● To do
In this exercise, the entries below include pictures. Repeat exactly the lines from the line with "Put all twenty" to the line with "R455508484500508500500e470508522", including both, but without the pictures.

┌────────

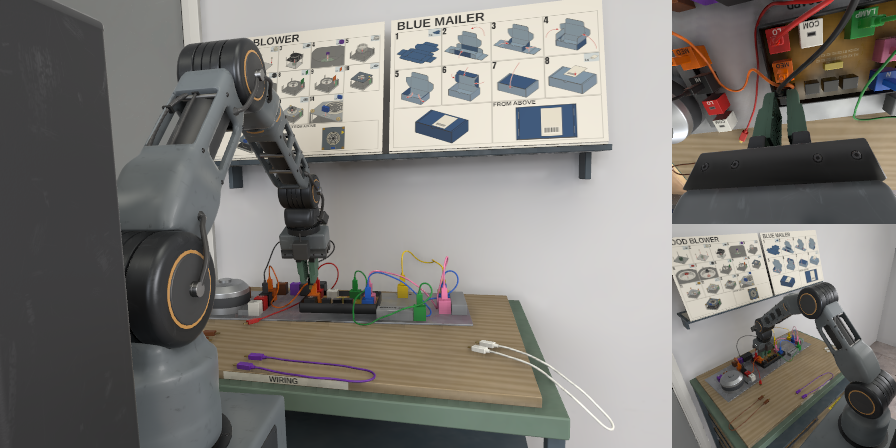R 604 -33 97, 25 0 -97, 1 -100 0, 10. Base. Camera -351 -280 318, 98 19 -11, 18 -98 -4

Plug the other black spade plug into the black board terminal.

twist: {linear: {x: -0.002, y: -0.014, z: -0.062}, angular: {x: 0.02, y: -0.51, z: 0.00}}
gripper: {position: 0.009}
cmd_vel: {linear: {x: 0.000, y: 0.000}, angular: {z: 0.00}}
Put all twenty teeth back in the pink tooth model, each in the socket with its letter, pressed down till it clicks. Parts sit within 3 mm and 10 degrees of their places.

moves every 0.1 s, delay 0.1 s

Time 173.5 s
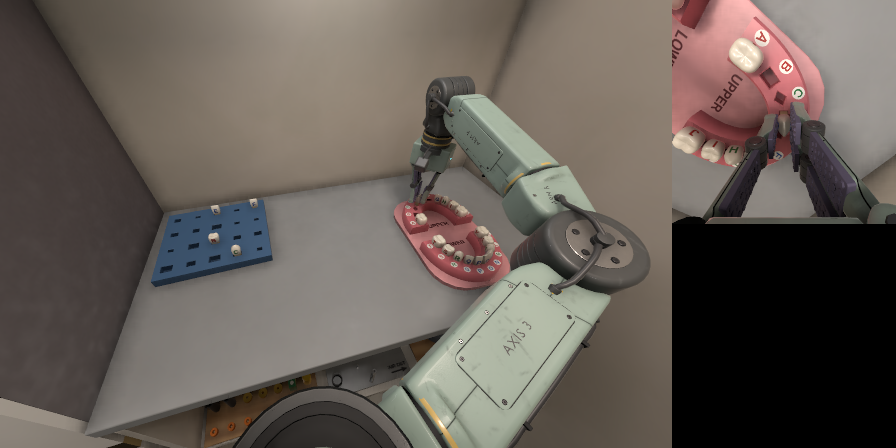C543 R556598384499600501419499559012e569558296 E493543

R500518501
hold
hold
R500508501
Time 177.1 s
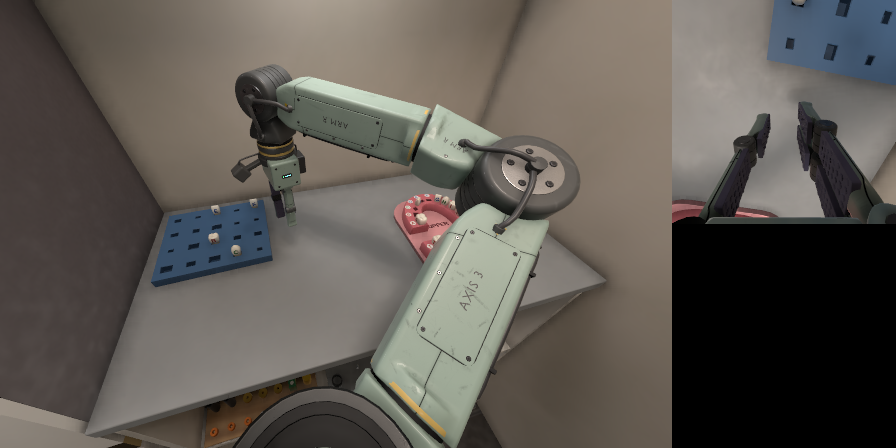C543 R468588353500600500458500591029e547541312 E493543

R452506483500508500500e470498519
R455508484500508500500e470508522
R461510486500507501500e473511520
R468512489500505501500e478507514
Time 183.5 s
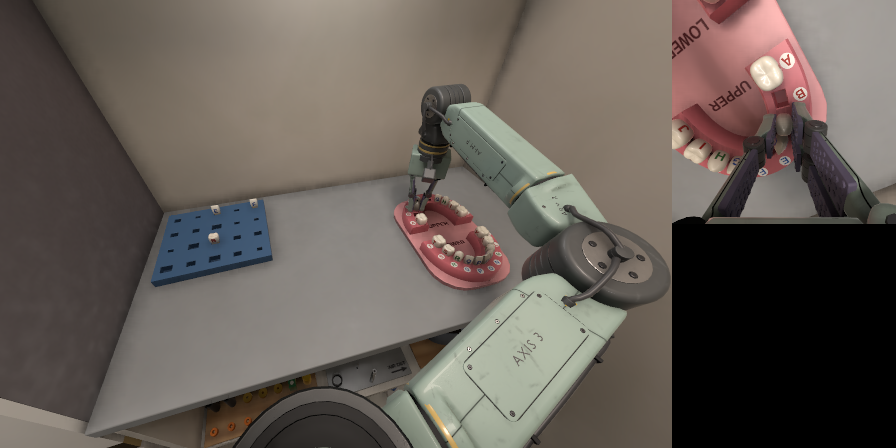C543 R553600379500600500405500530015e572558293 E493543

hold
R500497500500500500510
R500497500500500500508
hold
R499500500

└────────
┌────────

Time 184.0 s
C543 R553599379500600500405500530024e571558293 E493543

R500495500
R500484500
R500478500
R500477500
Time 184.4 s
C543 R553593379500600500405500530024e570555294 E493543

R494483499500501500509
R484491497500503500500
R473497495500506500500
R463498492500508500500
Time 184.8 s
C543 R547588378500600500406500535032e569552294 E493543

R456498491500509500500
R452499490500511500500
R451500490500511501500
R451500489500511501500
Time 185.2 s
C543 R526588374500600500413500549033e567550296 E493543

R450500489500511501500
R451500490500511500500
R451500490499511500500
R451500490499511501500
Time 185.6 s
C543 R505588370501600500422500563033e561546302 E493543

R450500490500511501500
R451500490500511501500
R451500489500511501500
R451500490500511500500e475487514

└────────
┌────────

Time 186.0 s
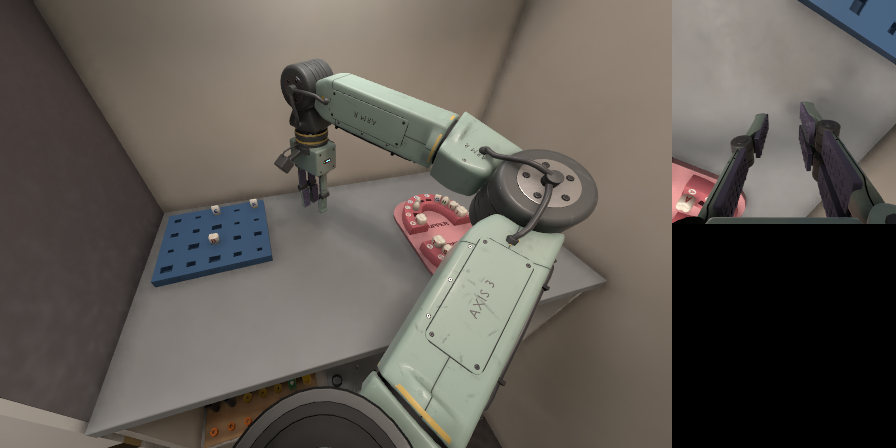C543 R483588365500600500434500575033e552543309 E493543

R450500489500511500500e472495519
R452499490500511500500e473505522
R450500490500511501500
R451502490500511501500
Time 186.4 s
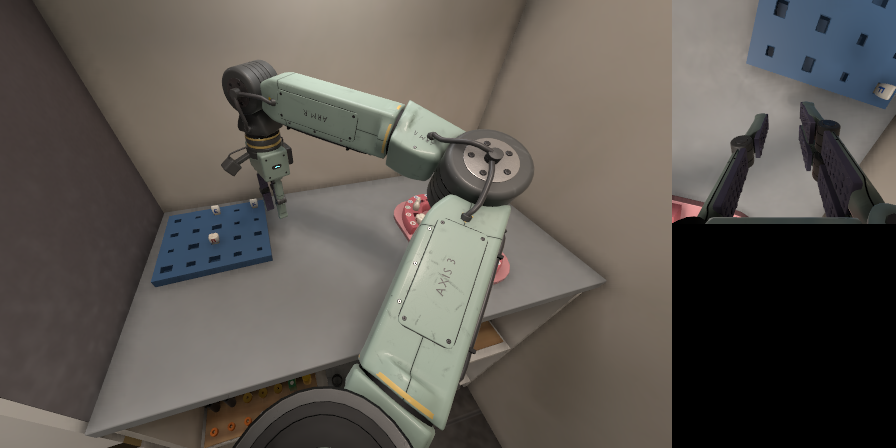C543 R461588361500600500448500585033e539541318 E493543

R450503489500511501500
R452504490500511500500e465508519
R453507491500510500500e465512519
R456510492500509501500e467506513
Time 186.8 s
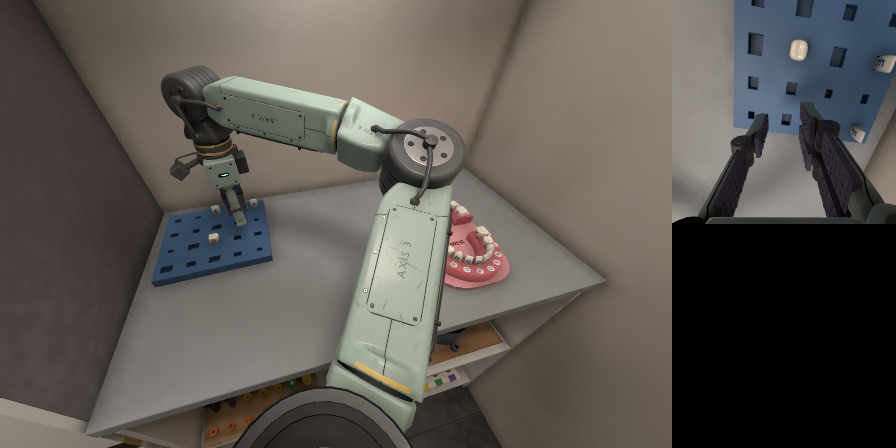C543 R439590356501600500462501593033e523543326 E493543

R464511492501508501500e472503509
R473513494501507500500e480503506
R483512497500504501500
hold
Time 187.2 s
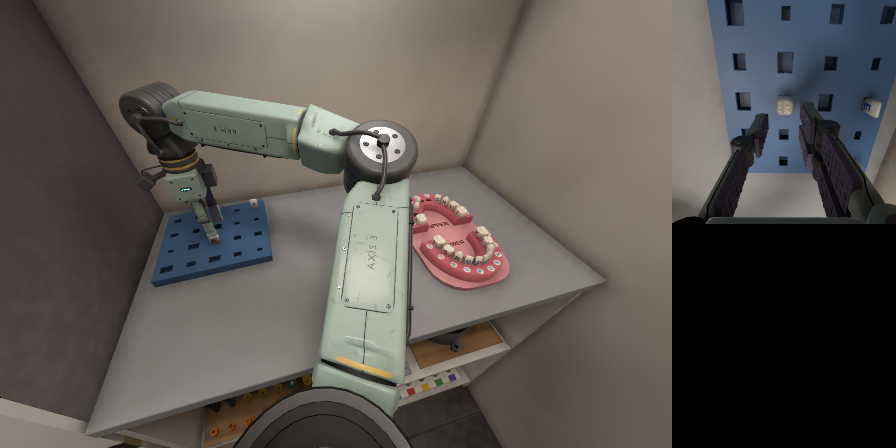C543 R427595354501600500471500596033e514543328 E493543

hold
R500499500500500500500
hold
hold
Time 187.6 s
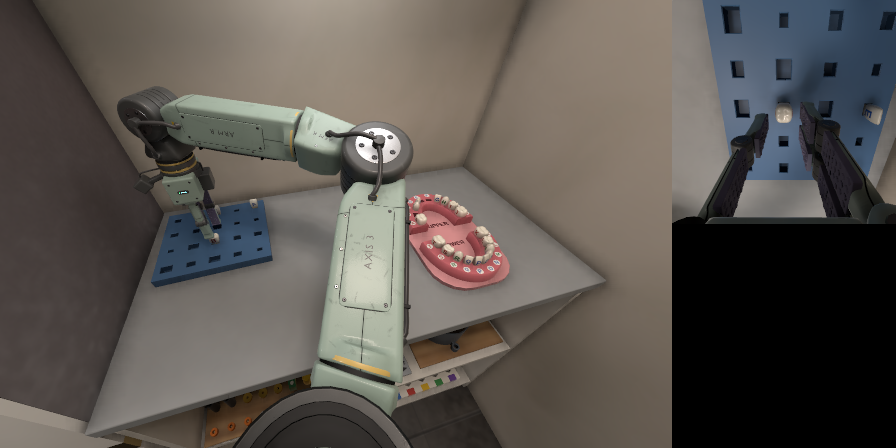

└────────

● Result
Put all twenty teeth back in the pink tooth model, each in the socket with its letter, pressed down till it clicks. Parts sit within 3 mm and 10 degrees of their places.

moves every 0.1 s, delay 0.1 s

Time 173.5 s
C543 R556598384499600501419499559012e569558296 E493543

R500518501
hold
hold
R500508501
Time 177.1 s
C543 R468588353500600500458500591029e547541312 E493543

R452506483500508500500e470498519
R455508484500508500500e470508522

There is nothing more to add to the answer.